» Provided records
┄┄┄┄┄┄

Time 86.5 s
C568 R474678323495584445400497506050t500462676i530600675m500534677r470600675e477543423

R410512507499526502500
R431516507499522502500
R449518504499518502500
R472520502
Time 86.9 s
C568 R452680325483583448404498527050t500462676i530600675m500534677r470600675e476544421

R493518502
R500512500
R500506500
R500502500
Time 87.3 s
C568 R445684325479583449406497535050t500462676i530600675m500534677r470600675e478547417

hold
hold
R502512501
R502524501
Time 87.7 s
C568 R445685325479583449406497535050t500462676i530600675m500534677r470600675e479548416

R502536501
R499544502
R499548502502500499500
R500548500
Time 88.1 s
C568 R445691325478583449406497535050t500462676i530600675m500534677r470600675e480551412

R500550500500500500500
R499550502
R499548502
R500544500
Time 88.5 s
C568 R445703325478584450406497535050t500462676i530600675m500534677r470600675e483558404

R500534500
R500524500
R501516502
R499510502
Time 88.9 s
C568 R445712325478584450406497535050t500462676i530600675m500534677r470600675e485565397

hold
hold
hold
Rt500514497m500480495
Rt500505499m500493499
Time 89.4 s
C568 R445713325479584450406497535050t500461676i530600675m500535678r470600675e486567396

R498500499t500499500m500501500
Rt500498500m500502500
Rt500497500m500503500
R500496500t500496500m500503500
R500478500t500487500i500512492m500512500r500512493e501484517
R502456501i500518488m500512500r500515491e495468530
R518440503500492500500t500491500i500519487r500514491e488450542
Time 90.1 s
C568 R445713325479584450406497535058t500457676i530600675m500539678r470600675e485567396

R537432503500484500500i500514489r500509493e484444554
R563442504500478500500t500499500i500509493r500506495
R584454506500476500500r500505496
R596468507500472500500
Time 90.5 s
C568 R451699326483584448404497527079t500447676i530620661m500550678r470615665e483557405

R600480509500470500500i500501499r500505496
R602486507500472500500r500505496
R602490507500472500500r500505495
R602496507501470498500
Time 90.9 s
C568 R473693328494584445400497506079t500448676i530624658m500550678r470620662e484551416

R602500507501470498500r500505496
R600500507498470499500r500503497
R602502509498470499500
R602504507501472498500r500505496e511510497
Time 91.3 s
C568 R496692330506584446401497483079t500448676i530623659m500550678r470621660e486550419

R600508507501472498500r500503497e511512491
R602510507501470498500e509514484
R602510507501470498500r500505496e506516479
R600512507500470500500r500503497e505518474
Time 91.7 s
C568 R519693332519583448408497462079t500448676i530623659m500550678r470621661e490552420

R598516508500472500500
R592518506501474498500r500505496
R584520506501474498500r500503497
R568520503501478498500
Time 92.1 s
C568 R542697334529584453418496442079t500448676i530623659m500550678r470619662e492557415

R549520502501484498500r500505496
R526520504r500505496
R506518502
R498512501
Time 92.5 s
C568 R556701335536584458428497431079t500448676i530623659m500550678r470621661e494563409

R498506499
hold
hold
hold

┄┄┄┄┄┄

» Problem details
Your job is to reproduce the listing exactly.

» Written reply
Time 86.5 s
C568 R474678323495584445400497506050t500462676i530600675m500534677r470600675e477543423

R410512507499526502500
R431516507499522502500
R449518504499518502500
R472520502
Time 86.9 s
C568 R452680325483583448404498527050t500462676i530600675m500534677r470600675e476544421

R493518502
R500512500
R500506500
R500502500
Time 87.3 s
C568 R445684325479583449406497535050t500462676i530600675m500534677r470600675e478547417

hold
hold
R502512501
R502524501
Time 87.7 s
C568 R445685325479583449406497535050t500462676i530600675m500534677r470600675e479548416

R502536501
R499544502
R499548502502500499500
R500548500
Time 88.1 s
C568 R445691325478583449406497535050t500462676i530600675m500534677r470600675e480551412

R500550500500500500500
R499550502
R499548502
R500544500
Time 88.5 s
C568 R445703325478584450406497535050t500462676i530600675m500534677r470600675e483558404

R500534500
R500524500
R501516502
R499510502
Time 88.9 s
C568 R445712325478584450406497535050t500462676i530600675m500534677r470600675e485565397

hold
hold
hold
Rt500514497m500480495
Rt500505499m500493499
Time 89.4 s
C568 R445713325479584450406497535050t500461676i530600675m500535678r470600675e486567396

R498500499t500499500m500501500
Rt500498500m500502500
Rt500497500m500503500
R500496500t500496500m500503500
R500478500t500487500i500512492m500512500r500512493e501484517
R502456501i500518488m500512500r500515491e495468530
R518440503500492500500t500491500i500519487r500514491e488450542
Time 90.1 s
C568 R445713325479584450406497535058t500457676i530600675m500539678r470600675e485567396

R537432503500484500500i500514489r500509493e484444554
R563442504500478500500t500499500i500509493r500506495
R584454506500476500500r500505496
R596468507500472500500
Time 90.5 s
C568 R451699326483584448404497527079t500447676i530620661m500550678r470615665e483557405

R600480509500470500500i500501499r500505496
R602486507500472500500r500505496
R602490507500472500500r500505495
R602496507501470498500
Time 90.9 s
C568 R473693328494584445400497506079t500448676i530624658m500550678r470620662e484551416

R602500507501470498500r500505496
R600500507498470499500r500503497
R602502509498470499500
R602504507501472498500r500505496e511510497
Time 91.3 s
C568 R496692330506584446401497483079t500448676i530623659m500550678r470621660e486550419

R600508507501472498500r500503497e511512491
R602510507501470498500e509514484
R602510507501470498500r500505496e506516479
R600512507500470500500r500503497e505518474
Time 91.7 s
C568 R519693332519583448408497462079t500448676i530623659m500550678r470621661e490552420

R598516508500472500500
R592518506501474498500r500505496
R584520506501474498500r500503497
R568520503501478498500
Time 92.1 s
C568 R542697334529584453418496442079t500448676i530623659m500550678r470619662e492557415

R549520502501484498500r500505496
R526520504r500505496
R506518502
R498512501
Time 92.5 s
C568 R556701335536584458428497431079t500448676i530623659m500550678r470621661e494563409

R498506499
hold
hold
hold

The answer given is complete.